4.2 Solid–Liquid Interfaces

Solid–liquid interfaces acquire charge for many additional reasons: ionization of solid surface groups, selective adsorption/desorption of ions from the solid surface, and differential solubility of ions from an ionic compound. Selective adsorption of H+ or OH ions from water has paramount importance, because is found in most natural environments.

4.2.1 Mechanisms for S/L Interface Charging

Ionization of solid surface groups is expected in acidic metal oxides and in polymers containing carboxylic groups, like cross-linked poly(styrene sulfonate) resins. On the other hand, polyethylene surfaces are more or less oxidized [2] and they may contain pendant carboxylic groups that undergo ionization in the presence of water and other solvents. When these systems are considered, it is important to keep in mind that the pK a for the -COOH dissociation reaction is not a constant, as in low-MW solutes. Instead, pK a for ionizable groups bound to a polymer chain or a surface varies with the degree of ionization [3], due to the effect of the increased negative charge density on the retention of H+ ions leaving the surface.

Differential solubility is observed in salts and it is often neglected because chemistry teachers normally introduce the topics of solubility and the solubility product K ps using an oversimplified picture. A frequent example is silver iodide and its solubility equilibrium is represented by Eq. (4.1).

$$ AgI= A{g}^{+}+{\mathrm{I}}^{-}\ with\kern0.5em {K}_{ps}=\left[ A{g}^{+}\right]\left[{\mathrm{I}}^{-}\right]=8.52\times {10}^{-17} $$
(4.1)

This suggests that the remaining undissolved AgI particles are electroneutral and the saturated solution contains equal concentrations of Ag+ and I ions, yielding p Ag ≈ 8. Indeed, AgI particles are only neutral when p Ag = 5.5 and p I = 10.5, this means, the two concentrations differ by five orders of magnitude and both concentrations depart from equilibrium by nearly three orders of magnitude.

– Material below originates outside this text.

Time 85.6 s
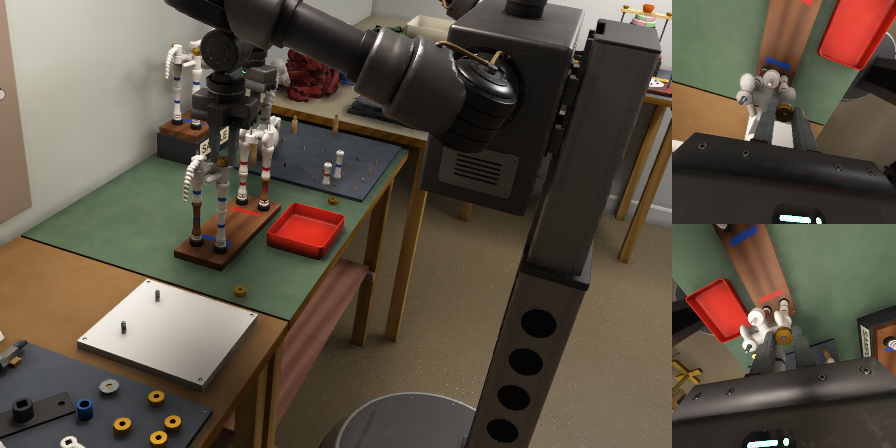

This is easily understood, considering that unsolvated silver cations are significantly smaller (129 pm radius) [4] and thus more solvated [5] by water than iodide (206 pm). Consequently, silver ion activity is lower within water than the activity of iodide, at the same concentration and Ag+ actually exhibits extreme solvation effects that are not observed for any other ions except Zn2+ and Au+ [6].

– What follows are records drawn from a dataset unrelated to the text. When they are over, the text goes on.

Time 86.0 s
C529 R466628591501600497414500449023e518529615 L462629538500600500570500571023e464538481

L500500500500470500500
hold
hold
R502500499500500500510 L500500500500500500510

Selective adsorption of ions on the solid surface is easily observed with surfactant [7] and polyelectrolyte solutions. For instance, immersion of most solids on aqueous solutions of anionic surfactants like sodium lauryl sulfate leads to strong adsorption of the lauryl sulfate anions, much more intensely than Na+. This imparts to the surface a large negative charge that is one of the main factors of the dispersant capabilities of this and other surfactants, including detergency. The hydrophobic interactions responsible for surfactant adsorption largely overcome the electrostatic repulsion among adjacent adsorbed ions allowing the formation of adsorbed multilayers, hemimicelles [8, 9], and solloidsFootnote 1 [10]. For these reasons, surfactants and their mixtures can drastically change the interfacial properties and hence they are used in many industrial processes such as dispersion/flocculation, flotation, emulsification, corrosion inhibition, cosmetics, drug delivery, chemical mechanical polishing, enhanced oil recovery, and nanolithography. On the other hand, since surface-active substances are widespread in any terrestrial environment and most are ionic compounds, they certainly play an important role in imparting charge to S/L interfaces.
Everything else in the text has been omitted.